『ブラッド・メリディアン』 朝が来るまで終わることの無いダンスを

 

 

この世界のあり方は花が咲いて散って枯れるというものだが人間に関しては衰えというものがなく生命力の発現が最高潮に達する正午が夜の始まりの合図となる。人間の霊はその達成の頂点で燃え尽きる。人間の絶頂(メリディアン)は同時に黄昏でもあるんだ。

 

黄昏。

夕方の薄暗い時。夕暮れ。

盛りを過ぎて終わりに近づこうとするころ。

古くは「誰そ彼」と呼ばれ、人の顔が暗闇に包まれ、判別できなくなる時分のこと。

その語源が指し示すように、黄昏という言葉にはいつも喪失の感覚が付きまとう。

何を失ったのかはわからない。けれど、何か大事なものを置いてきてしまったのではないか……そういう感覚を。

 

『ブラッド・メリディアン』は虐殺に満ちている。

主人公の少年が属するグラントン団は、メキシコの地方州知事に傭兵として雇われる。

殺したインディアンの頭皮に金を払うと言われ、グラントン団はインディアンを虐殺する。

殺した数を水増しするため、メキシコ人も虐殺する。

州の予算がつき金が貰えなくなるが、それでも「一日の真っ赤な終焉と夜の土地と太陽の遠い混沌に夢中になり惚れこんでしまった」彼らは虐殺を続ける。

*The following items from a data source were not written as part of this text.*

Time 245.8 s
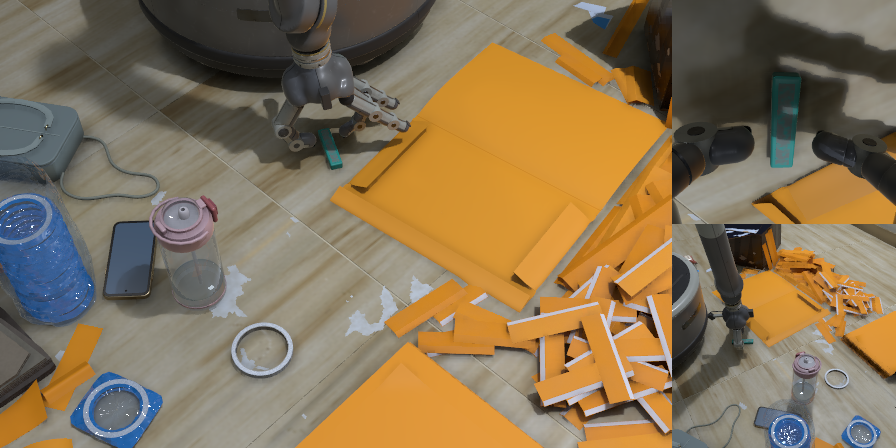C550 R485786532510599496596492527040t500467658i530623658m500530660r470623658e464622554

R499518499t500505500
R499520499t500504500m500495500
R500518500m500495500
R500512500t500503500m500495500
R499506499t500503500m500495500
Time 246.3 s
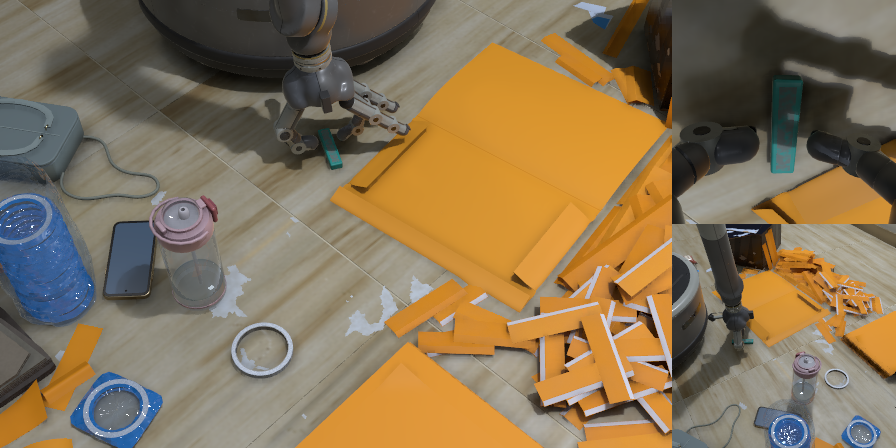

そして最後には、虐殺し返されて滅びる。二人の男を残して。

西部劇らしいフェアな決闘などここでは描かれない。一方的な殺戮と、一方的な逃走、その結果として生じる死屍累々が描かれる。

そのくせ文体は異常に乾いている。それもそうだ、舞台は砂漠。

大地は無限に血を吸って、死体はまもなくミイラになる。

  

グラントン団の面々は頭のネジがぶっ飛んでいる。

団長グラントンはもとからヤバいやつだった節があるが、それ以外の面々は虐殺の中で徐々に殺戮を楽しむようになっていく。

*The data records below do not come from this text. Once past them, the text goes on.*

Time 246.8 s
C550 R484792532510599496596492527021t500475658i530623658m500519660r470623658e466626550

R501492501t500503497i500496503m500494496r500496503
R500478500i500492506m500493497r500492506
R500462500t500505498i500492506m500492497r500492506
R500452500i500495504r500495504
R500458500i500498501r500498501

主人公と序盤から行動を共にするトードヴァイン、一応常識人枠っぽい元司祭トビン。

彼らはある意味平凡な人間であり、そしてそれゆえに喜々として他人を蹴り落としにかかる。

ありていな言い方をすれば、血に酔っていく。

血に酔った彼らは全滅し、「ほんものの」二人だけが最後に残る。

 

よく聴け、君。舞台には一頭の獣だけが踊れる広さしかない。ほかの獣には名前のない永遠の夜が運命づけられている。一頭ずつ獣は脚光の向こうの闇のなかへ降りていく。踊る熊もいれば踊らない熊もいるわけだ。

 

残った二人のうち片方はホールデン判事。全身に毛のないアルビノの巨漢。

地質学はじめ他分野に精通し、血塗られたグラントン団の道筋を理論武装してみせるダンスの達人。

暴虐を以て神に選択を強いる人間を超越した存在。

なんだこいつ『HELLSING』のキャラか?

 

もう一人は主人公である「少年」(The Kid)だ。

グラントン団の虐殺の最中にありながら、唯一殺人を避けようとする男。

必要になれば銃を抜くが、必要にならなければ銃を抜かないある意味「人間らしい」男。

むせかえるような血煙の中でも血に酔わず、無防備の判事を殺さずに見逃した男。

型月の主人公かな?

 

二人とも血に酔わず、ゆえに二人とも生き残り、語り合う。

そして冒頭に掲げた通り「人間の霊はその頂点で燃え尽き」、夜が始まり判事が踊るのだ。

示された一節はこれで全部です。